The silence stretched, taut as a wire. Then Jaime leaned back, studying me with an intensity that made my pulse spike, like he was weighing something more than just my words.
“It did unsettle me,” he said honestly. “At first.”
My chest tightened.
“Not because you messed up,” he continued. “But because it reminded me of before. Of stepping in because someone else was overwhelmed. Of being expected to carry things quietly.”
I nodded, heart heavy. “I never wanted to put you back there.”
“I know,” he said.
He leaned forward again, forearms resting on the table, close enough now that I could feel the warmth of him.
Jaime continued, “And here’s the difference. You didn’t disappear. You didn’t pretend it didn’t happen. You stayed engaged. You noticed things I didn’t.”
I blinked. “I did?”
“Yes,” he said simply. “That second obstacle. You’re attentive in a way that’s different from me. Complementary.”
Something eased in my chest, slow and warm, like a knot finally loosening.
“Partners lean on each other,” Jaime went on. “That’s not a failure. It’s balance.”
I let out a breath I hadn’t realized I’d been holding. “Then you can lean on me too. If I screw up. Or if something’s bothering you. I want you to tell me,” I said.
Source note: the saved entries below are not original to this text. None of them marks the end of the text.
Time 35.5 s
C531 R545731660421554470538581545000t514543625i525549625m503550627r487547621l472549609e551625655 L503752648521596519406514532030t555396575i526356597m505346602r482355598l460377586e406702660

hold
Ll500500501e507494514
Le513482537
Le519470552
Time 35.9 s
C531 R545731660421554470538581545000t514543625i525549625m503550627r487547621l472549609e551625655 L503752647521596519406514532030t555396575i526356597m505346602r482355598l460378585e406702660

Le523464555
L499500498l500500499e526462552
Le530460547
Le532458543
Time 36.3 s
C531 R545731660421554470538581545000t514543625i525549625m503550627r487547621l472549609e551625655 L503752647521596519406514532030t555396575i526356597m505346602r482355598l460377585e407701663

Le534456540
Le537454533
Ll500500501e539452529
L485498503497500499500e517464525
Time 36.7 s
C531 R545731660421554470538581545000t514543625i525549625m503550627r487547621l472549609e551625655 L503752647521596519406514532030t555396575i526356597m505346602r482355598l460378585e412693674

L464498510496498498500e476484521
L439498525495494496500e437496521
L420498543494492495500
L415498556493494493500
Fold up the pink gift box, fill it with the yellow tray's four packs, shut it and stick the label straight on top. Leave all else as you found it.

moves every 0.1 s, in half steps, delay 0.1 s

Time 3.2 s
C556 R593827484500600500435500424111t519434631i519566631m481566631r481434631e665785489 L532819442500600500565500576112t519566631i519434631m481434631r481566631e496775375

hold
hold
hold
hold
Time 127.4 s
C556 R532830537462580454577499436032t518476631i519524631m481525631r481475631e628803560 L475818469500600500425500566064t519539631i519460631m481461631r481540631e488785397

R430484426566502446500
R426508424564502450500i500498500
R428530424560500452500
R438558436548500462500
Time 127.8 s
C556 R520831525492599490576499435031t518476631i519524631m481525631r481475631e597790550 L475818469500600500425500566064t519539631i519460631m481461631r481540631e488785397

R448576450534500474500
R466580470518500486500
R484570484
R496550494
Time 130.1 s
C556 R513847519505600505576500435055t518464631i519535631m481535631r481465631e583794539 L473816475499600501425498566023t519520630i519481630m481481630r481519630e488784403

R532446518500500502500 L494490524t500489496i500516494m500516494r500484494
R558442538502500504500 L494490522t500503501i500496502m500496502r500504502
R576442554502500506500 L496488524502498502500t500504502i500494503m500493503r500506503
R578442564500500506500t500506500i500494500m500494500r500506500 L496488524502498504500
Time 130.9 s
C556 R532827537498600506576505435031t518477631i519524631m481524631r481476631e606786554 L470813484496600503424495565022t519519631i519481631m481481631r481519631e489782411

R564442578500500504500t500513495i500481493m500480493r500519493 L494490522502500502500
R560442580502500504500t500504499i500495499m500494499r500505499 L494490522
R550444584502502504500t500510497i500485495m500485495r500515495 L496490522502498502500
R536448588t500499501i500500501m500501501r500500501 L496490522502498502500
His gaze softened, the intensity shifting into something quieter. Something real.
“Alright,” he said.
For a moment, neither of us moved. The hum of the diner filled the space between us, silverware clinking, voices low and distant.
I don’t know which of us leaned in first. I just knew that suddenly his hand was warm against my wrist, grounding, and I was close enough to see the faint crease between his brows smooth out.
The kiss was brief, gentle, almost tentative, but it carried more weight than anything reckless ever could have. A promise rather than a demand.
When we pulled back, Jaime’s forehead rested lightly against mine for half a second.
The corner of his mouth twitched. “You’re learning faster than you think.”
“Guess I had a good teacher,” I said lightly, my voice a little rougher than I’d intended.
He snorted, shaking his head. “Careful.”
We finished our meal in a quieter, easier mood after that. Outside, the night had deepened, the town calmer than it had been hours earlier.
As we walked back toward the hotel, our shoulders brushed. This time, neither of us moved away.
The mystery wasn’t solved. If anything, it had deepened. Someone was still out there, patient and deliberate. But Jaime and I had this. I was sure of it.